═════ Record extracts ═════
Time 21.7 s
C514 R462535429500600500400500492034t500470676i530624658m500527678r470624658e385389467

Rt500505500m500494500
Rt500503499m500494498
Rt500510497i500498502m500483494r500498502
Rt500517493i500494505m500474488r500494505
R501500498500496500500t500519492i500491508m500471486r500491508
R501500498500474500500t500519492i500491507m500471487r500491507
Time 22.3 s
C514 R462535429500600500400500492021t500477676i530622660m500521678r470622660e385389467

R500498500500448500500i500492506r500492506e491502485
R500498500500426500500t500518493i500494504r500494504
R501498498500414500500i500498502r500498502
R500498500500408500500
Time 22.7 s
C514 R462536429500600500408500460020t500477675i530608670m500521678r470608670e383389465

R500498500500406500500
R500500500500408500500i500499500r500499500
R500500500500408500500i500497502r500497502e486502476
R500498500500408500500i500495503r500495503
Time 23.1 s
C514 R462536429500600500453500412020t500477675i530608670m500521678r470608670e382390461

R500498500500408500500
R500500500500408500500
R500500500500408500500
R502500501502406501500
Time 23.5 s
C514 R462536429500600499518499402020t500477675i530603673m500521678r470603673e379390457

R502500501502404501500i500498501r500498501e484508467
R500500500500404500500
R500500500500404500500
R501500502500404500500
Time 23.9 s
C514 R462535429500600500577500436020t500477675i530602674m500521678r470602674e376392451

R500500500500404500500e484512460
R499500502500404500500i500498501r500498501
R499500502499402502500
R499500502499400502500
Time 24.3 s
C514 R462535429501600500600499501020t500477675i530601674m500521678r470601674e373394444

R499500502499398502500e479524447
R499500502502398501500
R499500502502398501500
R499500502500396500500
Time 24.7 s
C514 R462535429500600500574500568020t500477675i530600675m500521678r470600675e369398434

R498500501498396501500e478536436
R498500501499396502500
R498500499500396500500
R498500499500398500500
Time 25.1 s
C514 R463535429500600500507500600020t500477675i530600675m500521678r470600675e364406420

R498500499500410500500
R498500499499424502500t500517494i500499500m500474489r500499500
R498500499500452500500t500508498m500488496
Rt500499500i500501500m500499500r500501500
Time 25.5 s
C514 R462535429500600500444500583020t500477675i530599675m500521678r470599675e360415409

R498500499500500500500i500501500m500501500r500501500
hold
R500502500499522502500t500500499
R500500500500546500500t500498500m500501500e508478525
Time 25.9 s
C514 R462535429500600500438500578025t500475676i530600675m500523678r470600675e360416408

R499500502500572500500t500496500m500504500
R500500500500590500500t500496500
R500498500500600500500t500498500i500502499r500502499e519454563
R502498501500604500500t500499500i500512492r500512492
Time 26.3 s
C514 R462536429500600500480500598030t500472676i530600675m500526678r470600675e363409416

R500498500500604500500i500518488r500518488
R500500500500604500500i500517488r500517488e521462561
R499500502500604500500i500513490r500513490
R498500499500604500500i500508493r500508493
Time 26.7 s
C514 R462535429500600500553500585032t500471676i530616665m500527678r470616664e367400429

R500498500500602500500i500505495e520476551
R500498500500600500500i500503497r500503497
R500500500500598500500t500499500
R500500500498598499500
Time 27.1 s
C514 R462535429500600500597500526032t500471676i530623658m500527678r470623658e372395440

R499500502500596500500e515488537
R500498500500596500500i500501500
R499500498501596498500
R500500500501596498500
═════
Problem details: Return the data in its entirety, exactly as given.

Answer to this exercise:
Time 21.7 s
C514 R462535429500600500400500492034t500470676i530624658m500527678r470624658e385389467

Rt500505500m500494500
Rt500503499m500494498
Rt500510497i500498502m500483494r500498502
Rt500517493i500494505m500474488r500494505
R501500498500496500500t500519492i500491508m500471486r500491508
R501500498500474500500t500519492i500491507m500471487r500491507
Time 22.3 s
C514 R462535429500600500400500492021t500477676i530622660m500521678r470622660e385389467

R500498500500448500500i500492506r500492506e491502485
R500498500500426500500t500518493i500494504r500494504
R501498498500414500500i500498502r500498502
R500498500500408500500
Time 22.7 s
C514 R462536429500600500408500460020t500477675i530608670m500521678r470608670e383389465

R500498500500406500500
R500500500500408500500i500499500r500499500
R500500500500408500500i500497502r500497502e486502476
R500498500500408500500i500495503r500495503
Time 23.1 s
C514 R462536429500600500453500412020t500477675i530608670m500521678r470608670e382390461

R500498500500408500500
R500500500500408500500
R500500500500408500500
R502500501502406501500
Time 23.5 s
C514 R462536429500600499518499402020t500477675i530603673m500521678r470603673e379390457

R502500501502404501500i500498501r500498501e484508467
R500500500500404500500
R500500500500404500500
R501500502500404500500
Time 23.9 s
C514 R462535429500600500577500436020t500477675i530602674m500521678r470602674e376392451

R500500500500404500500e484512460
R499500502500404500500i500498501r500498501
R499500502499402502500
R499500502499400502500
Time 24.3 s
C514 R462535429501600500600499501020t500477675i530601674m500521678r470601674e373394444

R499500502499398502500e479524447
R499500502502398501500
R499500502502398501500
R499500502500396500500
Time 24.7 s
C514 R462535429500600500574500568020t500477675i530600675m500521678r470600675e369398434

R498500501498396501500e478536436
R498500501499396502500
R498500499500396500500
R498500499500398500500
Time 25.1 s
C514 R463535429500600500507500600020t500477675i530600675m500521678r470600675e364406420

R498500499500410500500
R498500499499424502500t500517494i500499500m500474489r500499500
R498500499500452500500t500508498m500488496
Rt500499500i500501500m500499500r500501500
Time 25.5 s
C514 R462535429500600500444500583020t500477675i530599675m500521678r470599675e360415409

R498500499500500500500i500501500m500501500r500501500
hold
R500502500499522502500t500500499
R500500500500546500500t500498500m500501500e508478525
Time 25.9 s
C514 R462535429500600500438500578025t500475676i530600675m500523678r470600675e360416408

R499500502500572500500t500496500m500504500
R500500500500590500500t500496500
R500498500500600500500t500498500i500502499r500502499e519454563
R502498501500604500500t500499500i500512492r500512492
Time 26.3 s
C514 R462536429500600500480500598030t500472676i530600675m500526678r470600675e363409416

R500498500500604500500i500518488r500518488
R500500500500604500500i500517488r500517488e521462561
R499500502500604500500i500513490r500513490
R498500499500604500500i500508493r500508493
Time 26.7 s
C514 R462535429500600500553500585032t500471676i530616665m500527678r470616664e367400429

R500498500500602500500i500505495e520476551
R500498500500600500500i500503497r500503497
R500500500500598500500t500499500
R500500500498598499500
Time 27.1 s
C514 R462535429500600500597500526032t500471676i530623658m500527678r470623658e372395440

R499500502500596500500e515488537
R500498500500596500500i500501500
R499500498501596498500
R500500500501596498500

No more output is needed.